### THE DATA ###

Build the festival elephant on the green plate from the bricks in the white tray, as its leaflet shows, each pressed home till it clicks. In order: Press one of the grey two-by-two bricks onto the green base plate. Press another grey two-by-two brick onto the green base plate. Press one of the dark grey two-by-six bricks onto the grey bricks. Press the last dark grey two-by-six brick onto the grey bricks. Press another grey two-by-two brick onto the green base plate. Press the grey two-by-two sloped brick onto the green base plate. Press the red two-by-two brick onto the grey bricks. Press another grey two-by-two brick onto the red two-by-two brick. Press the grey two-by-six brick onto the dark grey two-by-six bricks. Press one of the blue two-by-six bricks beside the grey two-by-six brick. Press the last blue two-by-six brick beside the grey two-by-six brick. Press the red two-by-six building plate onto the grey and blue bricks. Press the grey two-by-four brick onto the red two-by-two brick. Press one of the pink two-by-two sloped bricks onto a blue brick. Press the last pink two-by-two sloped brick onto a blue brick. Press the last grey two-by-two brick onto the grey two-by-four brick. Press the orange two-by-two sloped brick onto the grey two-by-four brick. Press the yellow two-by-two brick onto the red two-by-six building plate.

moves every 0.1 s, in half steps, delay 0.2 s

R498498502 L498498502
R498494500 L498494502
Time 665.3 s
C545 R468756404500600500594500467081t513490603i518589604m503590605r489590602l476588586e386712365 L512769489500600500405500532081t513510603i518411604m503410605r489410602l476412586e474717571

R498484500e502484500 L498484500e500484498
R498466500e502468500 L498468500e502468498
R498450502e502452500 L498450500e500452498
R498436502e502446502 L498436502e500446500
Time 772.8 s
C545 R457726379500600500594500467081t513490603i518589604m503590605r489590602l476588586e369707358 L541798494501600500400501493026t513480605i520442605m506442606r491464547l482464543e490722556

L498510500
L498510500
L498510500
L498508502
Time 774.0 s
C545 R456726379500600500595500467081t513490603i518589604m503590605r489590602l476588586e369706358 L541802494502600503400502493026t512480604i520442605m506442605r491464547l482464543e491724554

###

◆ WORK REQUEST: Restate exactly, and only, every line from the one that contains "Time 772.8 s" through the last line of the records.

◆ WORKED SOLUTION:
Time 772.8 s
C545 R457726379500600500594500467081t513490603i518589604m503590605r489590602l476588586e369707358 L541798494501600500400501493026t513480605i520442605m506442606r491464547l482464543e490722556

L498510500
L498510500
L498510500
L498508502
Time 774.0 s
C545 R456726379500600500595500467081t513490603i518589604m503590605r489590602l476588586e369706358 L541802494502600503400502493026t512480604i520442605m506442605r491464547l482464543e491724554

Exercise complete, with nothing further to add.